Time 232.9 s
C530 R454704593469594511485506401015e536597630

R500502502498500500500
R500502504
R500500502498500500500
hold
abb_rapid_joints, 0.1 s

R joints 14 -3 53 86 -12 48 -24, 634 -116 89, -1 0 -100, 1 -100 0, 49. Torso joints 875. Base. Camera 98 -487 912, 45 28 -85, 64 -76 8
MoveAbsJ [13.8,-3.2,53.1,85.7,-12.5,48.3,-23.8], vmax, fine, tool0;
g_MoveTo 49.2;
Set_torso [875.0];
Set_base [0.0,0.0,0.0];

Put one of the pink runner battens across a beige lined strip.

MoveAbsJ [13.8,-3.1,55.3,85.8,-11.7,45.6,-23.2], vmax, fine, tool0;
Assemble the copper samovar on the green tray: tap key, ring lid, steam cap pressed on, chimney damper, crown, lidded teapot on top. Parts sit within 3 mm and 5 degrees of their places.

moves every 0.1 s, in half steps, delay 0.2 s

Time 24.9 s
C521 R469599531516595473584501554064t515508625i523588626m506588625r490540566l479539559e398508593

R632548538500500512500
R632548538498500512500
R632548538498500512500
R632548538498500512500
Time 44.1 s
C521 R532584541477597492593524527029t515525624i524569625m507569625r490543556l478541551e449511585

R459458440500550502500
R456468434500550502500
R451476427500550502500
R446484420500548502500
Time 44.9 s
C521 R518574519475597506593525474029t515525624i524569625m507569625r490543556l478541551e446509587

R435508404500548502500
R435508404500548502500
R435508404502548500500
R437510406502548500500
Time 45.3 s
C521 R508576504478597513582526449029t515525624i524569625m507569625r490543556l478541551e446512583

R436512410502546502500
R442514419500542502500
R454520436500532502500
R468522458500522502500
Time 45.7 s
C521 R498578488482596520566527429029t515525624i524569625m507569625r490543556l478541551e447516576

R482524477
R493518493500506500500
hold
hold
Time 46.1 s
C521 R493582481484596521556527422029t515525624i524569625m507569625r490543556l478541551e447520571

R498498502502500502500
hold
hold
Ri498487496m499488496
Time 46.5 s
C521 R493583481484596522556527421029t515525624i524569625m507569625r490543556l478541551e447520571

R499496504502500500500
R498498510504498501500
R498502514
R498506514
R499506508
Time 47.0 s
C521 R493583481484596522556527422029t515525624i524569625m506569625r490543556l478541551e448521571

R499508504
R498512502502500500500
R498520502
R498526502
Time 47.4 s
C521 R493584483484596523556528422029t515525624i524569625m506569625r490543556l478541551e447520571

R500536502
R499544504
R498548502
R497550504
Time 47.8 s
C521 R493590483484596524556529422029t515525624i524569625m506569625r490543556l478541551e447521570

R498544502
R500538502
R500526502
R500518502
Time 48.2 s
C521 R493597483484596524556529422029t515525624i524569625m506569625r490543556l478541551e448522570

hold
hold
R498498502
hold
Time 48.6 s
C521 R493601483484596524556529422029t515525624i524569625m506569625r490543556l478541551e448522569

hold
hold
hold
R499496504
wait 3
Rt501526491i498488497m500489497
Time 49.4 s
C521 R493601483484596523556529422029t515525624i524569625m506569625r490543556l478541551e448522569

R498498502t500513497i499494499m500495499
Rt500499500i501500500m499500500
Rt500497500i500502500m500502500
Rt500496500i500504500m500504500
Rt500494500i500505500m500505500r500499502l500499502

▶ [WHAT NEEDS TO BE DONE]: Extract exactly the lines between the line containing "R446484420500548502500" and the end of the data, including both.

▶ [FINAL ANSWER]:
R446484420500548502500
Time 44.9 s
C521 R518574519475597506593525474029t515525624i524569625m507569625r490543556l478541551e446509587

R435508404500548502500
R435508404500548502500
R435508404502548500500
R437510406502548500500
Time 45.3 s
C521 R508576504478597513582526449029t515525624i524569625m507569625r490543556l478541551e446512583

R436512410502546502500
R442514419500542502500
R454520436500532502500
R468522458500522502500
Time 45.7 s
C521 R498578488482596520566527429029t515525624i524569625m507569625r490543556l478541551e447516576

R482524477
R493518493500506500500
hold
hold
Time 46.1 s
C521 R493582481484596521556527422029t515525624i524569625m507569625r490543556l478541551e447520571

R498498502502500502500
hold
hold
Ri498487496m499488496
Time 46.5 s
C521 R493583481484596522556527421029t515525624i524569625m507569625r490543556l478541551e447520571

R499496504502500500500
R498498510504498501500
R498502514
R498506514
R499506508
Time 47.0 s
C521 R493583481484596522556527422029t515525624i524569625m506569625r490543556l478541551e448521571

R499508504
R498512502502500500500
R498520502
R498526502
Time 47.4 s
C521 R493584483484596523556528422029t515525624i524569625m506569625r490543556l478541551e447520571

R500536502
R499544504
R498548502
R497550504
Time 47.8 s
C521 R493590483484596524556529422029t515525624i524569625m506569625r490543556l478541551e447521570

R498544502
R500538502
R500526502
R500518502
Time 48.2 s
C521 R493597483484596524556529422029t515525624i524569625m506569625r490543556l478541551e448522570

hold
hold
R498498502
hold
Time 48.6 s
C521 R493601483484596524556529422029t515525624i524569625m506569625r490543556l478541551e448522569

hold
hold
hold
R499496504
wait 3
Rt501526491i498488497m500489497
Time 49.4 s
C521 R493601483484596523556529422029t515525624i524569625m506569625r490543556l478541551e448522569

R498498502t500513497i499494499m500495499
Rt500499500i501500500m499500500
Rt500497500i500502500m500502500
Rt500496500i500504500m500504500
Rt500494500i500505500m500505500r500499502l500499502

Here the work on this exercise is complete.